Too bad it was not Talk Like a Pirate Day.

At one point in the exam, a technician put a yellow dye IV in my arm and took digital photos of my yellowed eyeball.  She had another technician with her.  The second tech was in training.  The two of them were looking at the array of eyeball photos on a large monitor.  In one of them they found the problem and were delighted.  They pointed at the problem and said how interesting it was and the direction of blood vessels and other fascinating details.

I was sitting five feet away.  By the way, I rode 20 miles before the appointment and was wearing spandex bike clothes.

Then they started discussing what would cause the problem they saw.  In their diagnosis protocol, the usual cause for the symptoms they saw was high blood pressure or diabetes.

One said, "He must be out of shape.  Look at that.  Probably high blood pressure."

My rest pulse is 58.  My blood pressure is 120 over 70.  I do not have diabetes.  But they were excited by the images on the screen.  So I had to have high blood pressure and/or diabetes, even if I didn't.

At this point I interrupted and said I didn't have high blood pressure or diabetes and that I am not in bad shape for my age.  Maybe something else could cause my problem?

Then they asked if I felt I had low energy lately or was feeling lethargic.  So I told them I ran five miles and did 75 pushups with my sons the previous evening.  I went to the gym for 45 minutes that morning and rode 20 miles to the appointment.

They decided I was not lethargic.

Later the doctor came in, said they were going to correct the problem in the left eye that day and the right eye two months later.  Sometimes they never find a cause.  He ordered blood tests to rule out infections.

I understand that people with complex jobs have to rely on protocols to interpret the vast amounts of data they deal with.  But it still is a strange experience to be discussed like a piece of meat.  Or an eyeball!




Monday, February 13, 2012

"Chill out will ya"

Ok.  Last post I was talking about my very noble friend who faced a choice between family and his comrades.  And I talked about choosing between two good things.  That was on the train going to work.  Now I am on the train home in the quiet car.  I sat next to a guy who seemed pissed off to share the seat.  Ten minutes after we leave the station, he takes a call.  I let him know we are in the quiet car.  His response is to say "Chill out will ya" and stomp away out of the car.

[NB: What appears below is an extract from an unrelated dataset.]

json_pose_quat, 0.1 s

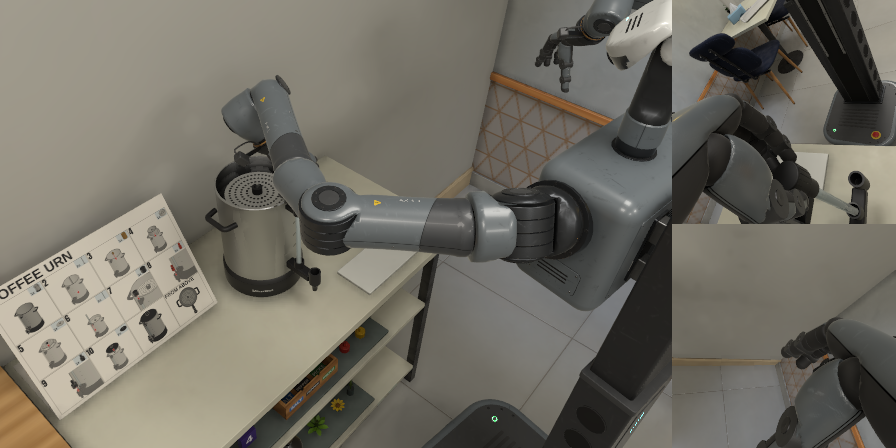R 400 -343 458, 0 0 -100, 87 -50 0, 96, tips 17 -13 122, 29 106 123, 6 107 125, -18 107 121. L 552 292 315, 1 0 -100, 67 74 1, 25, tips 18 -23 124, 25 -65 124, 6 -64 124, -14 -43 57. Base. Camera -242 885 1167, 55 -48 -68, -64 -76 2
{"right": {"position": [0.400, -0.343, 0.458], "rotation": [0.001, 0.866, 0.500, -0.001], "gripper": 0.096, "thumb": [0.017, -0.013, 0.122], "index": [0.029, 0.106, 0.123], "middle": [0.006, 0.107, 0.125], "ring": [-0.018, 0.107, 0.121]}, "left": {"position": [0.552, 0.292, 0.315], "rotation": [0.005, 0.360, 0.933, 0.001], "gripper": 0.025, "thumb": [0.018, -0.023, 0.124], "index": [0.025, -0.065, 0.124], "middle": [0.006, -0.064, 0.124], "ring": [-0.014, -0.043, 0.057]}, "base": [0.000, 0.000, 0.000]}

Which means, he is among the small but constant group of people who sit in the quiet car so they won't have to listen to other people's calls.  What they want is the "Quiet Except for ME Car."

As opposed to the person choosing between two good things and doing the right thing, these people--the ones who know very well they are sitting in the quiet car--want the world to revolve around them.  They have every opportunity to choose to do the right thing and choose to be jerks instead.

The Four Loves in Camo

No, I am not going to write about a soldier with four girlfriends (or she could have four boyfriends!).  CS Lewis wrote a book called The Four Loves about the four Greek words for love.  We lump all these words together in our one word Love.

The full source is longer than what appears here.